Three modified versions of the MOCART score are presently available, namely the MOCART 2.0 [19], the modified MOCART [20] and the MOCART 3D [10]. The modified MOCART showed inhomogeneous inter-class correlation coefficients, and no strong correlation could be established between the score and the arthroscopic findings in OL of the talus [20]. The MOCART 2.0 also did not show any association with clinical parameters [2]. On the other hand, however, many items of the MOCART and MOCART 3D showed good correlations with histological scoring systems [10]. Given these limitations, it is difficult to interpret the lack of relationship between age, sex, BMI and defect size and the MOCART score. One possible key is that the MOCART score is not influenced by these factors, or that age, sex and BMI do not influence the extent of OL lesions. The available data do not allow clarification of this issue.

Overall, the question arises whether MRI is a reliable enough tool to assess chondral damage and to follow-up OL treatment, or whether the MOCART score is not a powerful enough tool to allow association of imaging and clinical data. Numerous studies support the use of MRI when following patients with OL of the knee and of the talus. MRI changes of the chondral surface correlate with the structure of the underlying trabecular bone [18], and the combination of clinical parameters with specific MR imaging acquisition represents a promising tool in the follow-up of OL treatment [4, 10]. These findings, combined with the findings of a present study, support the hypothesis that the MOCART score, more than the MRI itself, is not a reliable tool in the follow-up of patients who underwent surgical treatment of OL lesions. However, strong evidence supporting the use of MRI as gold standard in the assessment of OL and its treatment is still lacking [7].

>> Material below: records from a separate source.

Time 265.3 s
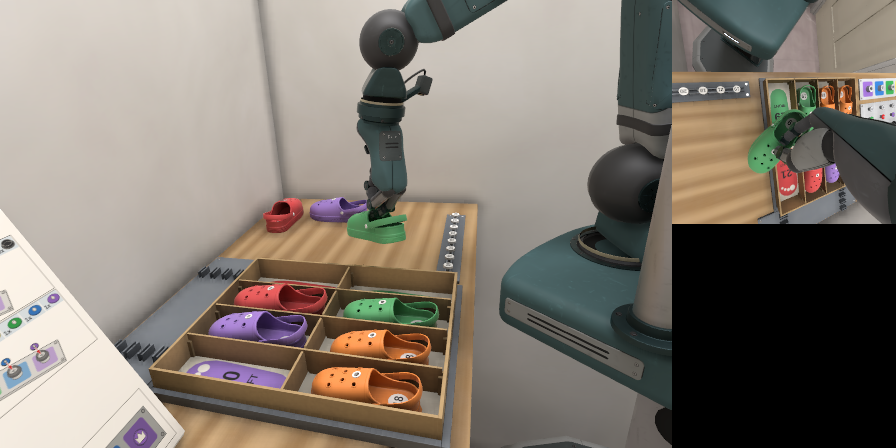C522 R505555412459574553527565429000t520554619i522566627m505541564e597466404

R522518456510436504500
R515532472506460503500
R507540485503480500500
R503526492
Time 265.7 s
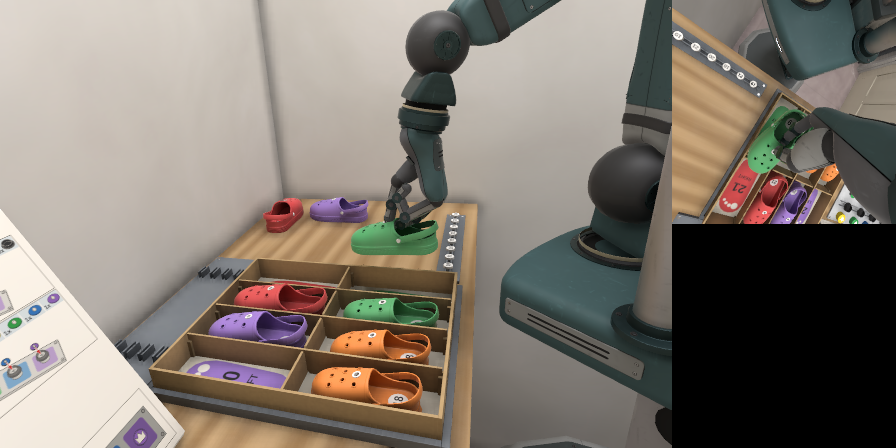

This study does not come without limitations. First, only the evaluation of the MOCART score and not of its successive implementation was possible given the lack of data available for the analysis. Although several studies focused on the management of chondral defects of the knee and talus, relevant quantitative data available for inclusion and analysis were limited. The lack of RCTs also represent an inevitable bias in the interpretation of the results.

Conclusion

The MOCART score demonstrated no association with patient characteristics and surgical outcome in patients who underwent surgical management for chondral defects of the knee and talus.